Throughout her speech, Rhoades highlighted company values, customer service, employee involvement and thinking creatively as the most important aspects of successful entrepreneurship. Rhoades used her own experiences as well as those of other successful company executives to make her point.

In her speech, Rhoades acknowledged that most of her business ideas tend to be unconventional, adding that the reason top companies are successful is because they think creatively. When Rhoades worked at Southwest airlines, she hired Mormon mothers in Salt Lake City to take airline reservation calls and allowed them to work from home, a move that she admitted was unorthodox. To train these workers, Rhoades would hire "obnoxious New Yorkers" to help the mothers practice dealing with difficult callers.

"I break every rule you ever heard of with new ideas," Rhoades said.

The importance of a good team over a good product was another of Rhoades' concentrations and keys to success.

"Leaders make you successful, not the product," said Rhoades. "You have to have A-players on your team. The toughest thing to do in business is fire somebody."

Employees are individuals and should be treated as such, Rhoades said.

"We believe in treating people fairly, not equally," she said. "Everyone isn't alike so you must reward individual performance."

Rhoades believes that, when working with "A-players," dozens of rules for every foreseeable problem are not necessary. Instead, she asks them to do the right thing and come up with their own solutions. At Jet Blue, instead of handing her employees "a two-to-three hundred-page handbook" she offers a twenty-page manual.
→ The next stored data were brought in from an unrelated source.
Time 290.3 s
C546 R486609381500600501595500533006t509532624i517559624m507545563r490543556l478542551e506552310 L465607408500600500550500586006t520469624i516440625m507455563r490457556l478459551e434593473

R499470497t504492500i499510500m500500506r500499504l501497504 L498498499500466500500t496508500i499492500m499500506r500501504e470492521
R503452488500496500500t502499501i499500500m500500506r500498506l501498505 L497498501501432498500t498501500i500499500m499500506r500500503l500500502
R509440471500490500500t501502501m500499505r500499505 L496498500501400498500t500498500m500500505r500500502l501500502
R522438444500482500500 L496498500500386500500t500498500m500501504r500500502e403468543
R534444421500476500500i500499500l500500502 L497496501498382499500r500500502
"We tell our employees there are no rules," said Rhoades. "We ask them to do the right thing and that is consistent."

The best leaders are those who serve the employees rather than themselves, Rhoades said, highlighting Herb Kelleher of Southwest Airlines as an example of an entrepreneur who is also a great "servant leader." Kelleher announced on Sept. 12, 2001 he would take a $1 per day salary to help keep the company afloat. As a result, Rhoades said Kelleher never had a single layoff, which is unprecedented in the airline industry.

Rhoades also pointed to Peter Ueberroth of DoubleTree Hotels as another outstanding leader who fostered relationships within his company. She said that he brought back humility to business by travelling in yellow cabs instead of limousines and folding linens with his staff upon arriving at one of his hotels.
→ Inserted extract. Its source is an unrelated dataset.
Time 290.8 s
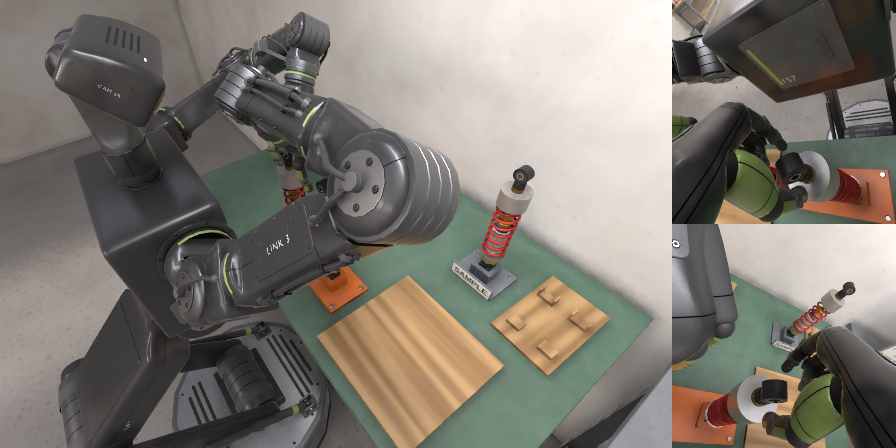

"All great companies and people know success depends on the relationship you build with employees and consumers," Rhoades said.

As a woman who has been involved with multiple successful companies, Rhoades said she is always excited for the challenge of starting up another business or taking on another project.

"I have loved my experience [as a woman in business]," Rhoades said in an interview with The Dartmouth. "I have had a lot of experience as the only female on a team so I was excited that there are three women working on the board at Jet Blue. I enjoy working on teams with both men and women because it is great to have balance."

Rhoades, who spoke at Dartmouth last May, was brought back courtesy of the Rockefeller Center and the Club of Dartmouth Entrepreneurs. Co-presidents of the Club of Dartmouth Entrepreneurs, David Chattman '08 and Jeff Kolovson '09, said they are hoping to bring another entrepreneur to speak at the end of this month.

"The main focus of our group is to raise undergraduate interest and participation in entrepreneurs," Chattman said. "We have a business competition every year that we sponsor and we aim to foster a relationship between undergraduate students and the Tuck School of Business."